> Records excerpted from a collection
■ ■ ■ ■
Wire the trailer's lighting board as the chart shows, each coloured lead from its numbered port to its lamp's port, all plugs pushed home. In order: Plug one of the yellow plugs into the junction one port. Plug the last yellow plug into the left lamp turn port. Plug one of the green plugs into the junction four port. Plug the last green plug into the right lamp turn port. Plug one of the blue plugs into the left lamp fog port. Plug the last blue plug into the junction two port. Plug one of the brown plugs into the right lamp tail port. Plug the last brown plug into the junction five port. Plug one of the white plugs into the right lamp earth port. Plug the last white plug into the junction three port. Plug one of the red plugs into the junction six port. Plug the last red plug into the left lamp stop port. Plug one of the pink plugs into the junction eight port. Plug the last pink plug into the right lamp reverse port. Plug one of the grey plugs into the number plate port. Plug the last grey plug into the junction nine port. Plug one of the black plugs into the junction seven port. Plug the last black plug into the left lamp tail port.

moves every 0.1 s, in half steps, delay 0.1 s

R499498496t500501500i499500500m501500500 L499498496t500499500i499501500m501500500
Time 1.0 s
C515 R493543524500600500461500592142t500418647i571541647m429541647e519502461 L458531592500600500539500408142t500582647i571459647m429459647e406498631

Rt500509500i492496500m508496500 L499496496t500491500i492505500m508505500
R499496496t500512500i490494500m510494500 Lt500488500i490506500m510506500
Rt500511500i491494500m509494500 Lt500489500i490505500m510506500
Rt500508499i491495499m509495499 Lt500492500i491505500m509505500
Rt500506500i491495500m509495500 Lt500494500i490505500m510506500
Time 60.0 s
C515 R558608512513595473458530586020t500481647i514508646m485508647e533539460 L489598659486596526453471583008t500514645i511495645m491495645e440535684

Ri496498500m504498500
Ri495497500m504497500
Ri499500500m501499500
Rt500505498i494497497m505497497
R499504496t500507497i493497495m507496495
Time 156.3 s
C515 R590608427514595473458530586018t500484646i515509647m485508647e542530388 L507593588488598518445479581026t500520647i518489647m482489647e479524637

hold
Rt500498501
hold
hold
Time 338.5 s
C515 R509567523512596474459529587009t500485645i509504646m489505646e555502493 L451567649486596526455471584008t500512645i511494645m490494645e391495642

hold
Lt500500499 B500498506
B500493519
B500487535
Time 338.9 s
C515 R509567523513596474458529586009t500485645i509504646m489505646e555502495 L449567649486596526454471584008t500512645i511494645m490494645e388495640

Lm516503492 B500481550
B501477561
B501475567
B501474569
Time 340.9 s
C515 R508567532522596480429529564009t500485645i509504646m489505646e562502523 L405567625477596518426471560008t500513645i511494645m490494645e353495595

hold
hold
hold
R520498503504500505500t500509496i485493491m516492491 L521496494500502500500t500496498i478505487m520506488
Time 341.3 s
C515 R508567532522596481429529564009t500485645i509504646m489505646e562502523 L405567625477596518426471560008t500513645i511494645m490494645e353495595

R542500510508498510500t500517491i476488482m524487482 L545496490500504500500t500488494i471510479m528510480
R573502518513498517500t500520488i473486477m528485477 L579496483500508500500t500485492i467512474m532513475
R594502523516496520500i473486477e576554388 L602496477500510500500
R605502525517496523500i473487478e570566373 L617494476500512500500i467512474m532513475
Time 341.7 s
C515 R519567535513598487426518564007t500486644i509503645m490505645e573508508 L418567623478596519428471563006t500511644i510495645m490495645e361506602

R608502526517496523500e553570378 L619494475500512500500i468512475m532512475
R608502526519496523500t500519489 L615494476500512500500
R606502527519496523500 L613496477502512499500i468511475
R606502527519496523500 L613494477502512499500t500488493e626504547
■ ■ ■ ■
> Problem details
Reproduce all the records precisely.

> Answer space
Wire the trailer's lighting board as the chart shows, each coloured lead from its numbered port to its lamp's port, all plugs pushed home. In order: Plug one of the yellow plugs into the junction one port. Plug the last yellow plug into the left lamp turn port. Plug one of the green plugs into the junction four port. Plug the last green plug into the right lamp turn port. Plug one of the blue plugs into the left lamp fog port. Plug the last blue plug into the junction two port. Plug one of the brown plugs into the right lamp tail port. Plug the last brown plug into the junction five port. Plug one of the white plugs into the right lamp earth port. Plug the last white plug into the junction three port. Plug one of the red plugs into the junction six port. Plug the last red plug into the left lamp stop port. Plug one of the pink plugs into the junction eight port. Plug the last pink plug into the right lamp reverse port. Plug one of the grey plugs into the number plate port. Plug the last grey plug into the junction nine port. Plug one of the black plugs into the junction seven port. Plug the last black plug into the left lamp tail port.

moves every 0.1 s, in half steps, delay 0.1 s

R499498496t500501500i499500500m501500500 L499498496t500499500i499501500m501500500
Time 1.0 s
C515 R493543524500600500461500592142t500418647i571541647m429541647e519502461 L458531592500600500539500408142t500582647i571459647m429459647e406498631

Rt500509500i492496500m508496500 L499496496t500491500i492505500m508505500
R499496496t500512500i490494500m510494500 Lt500488500i490506500m510506500
Rt500511500i491494500m509494500 Lt500489500i490505500m510506500
Rt500508499i491495499m509495499 Lt500492500i491505500m509505500
Rt500506500i491495500m509495500 Lt500494500i490505500m510506500
Time 60.0 s
C515 R558608512513595473458530586020t500481647i514508646m485508647e533539460 L489598659486596526453471583008t500514645i511495645m491495645e440535684

Ri496498500m504498500
Ri495497500m504497500
Ri499500500m501499500
Rt500505498i494497497m505497497
R499504496t500507497i493497495m507496495
Time 156.3 s
C515 R590608427514595473458530586018t500484646i515509647m485508647e542530388 L507593588488598518445479581026t500520647i518489647m482489647e479524637

hold
Rt500498501
hold
hold
Time 338.5 s
C515 R509567523512596474459529587009t500485645i509504646m489505646e555502493 L451567649486596526455471584008t500512645i511494645m490494645e391495642

hold
Lt500500499 B500498506
B500493519
B500487535
Time 338.9 s
C515 R509567523513596474458529586009t500485645i509504646m489505646e555502495 L449567649486596526454471584008t500512645i511494645m490494645e388495640

Lm516503492 B500481550
B501477561
B501475567
B501474569
Time 340.9 s
C515 R508567532522596480429529564009t500485645i509504646m489505646e562502523 L405567625477596518426471560008t500513645i511494645m490494645e353495595

hold
hold
hold
R520498503504500505500t500509496i485493491m516492491 L521496494500502500500t500496498i478505487m520506488
Time 341.3 s
C515 R508567532522596481429529564009t500485645i509504646m489505646e562502523 L405567625477596518426471560008t500513645i511494645m490494645e353495595

R542500510508498510500t500517491i476488482m524487482 L545496490500504500500t500488494i471510479m528510480
R573502518513498517500t500520488i473486477m528485477 L579496483500508500500t500485492i467512474m532513475
R594502523516496520500i473486477e576554388 L602496477500510500500
R605502525517496523500i473487478e570566373 L617494476500512500500i467512474m532513475
Time 341.7 s
C515 R519567535513598487426518564007t500486644i509503645m490505645e573508508 L418567623478596519428471563006t500511644i510495645m490495645e361506602

R608502526517496523500e553570378 L619494475500512500500i468512475m532512475
R608502526519496523500t500519489 L615494476500512500500
R606502527519496523500 L613496477502512499500i468511475
R606502527519496523500 L613494477502512499500t500488493e626504547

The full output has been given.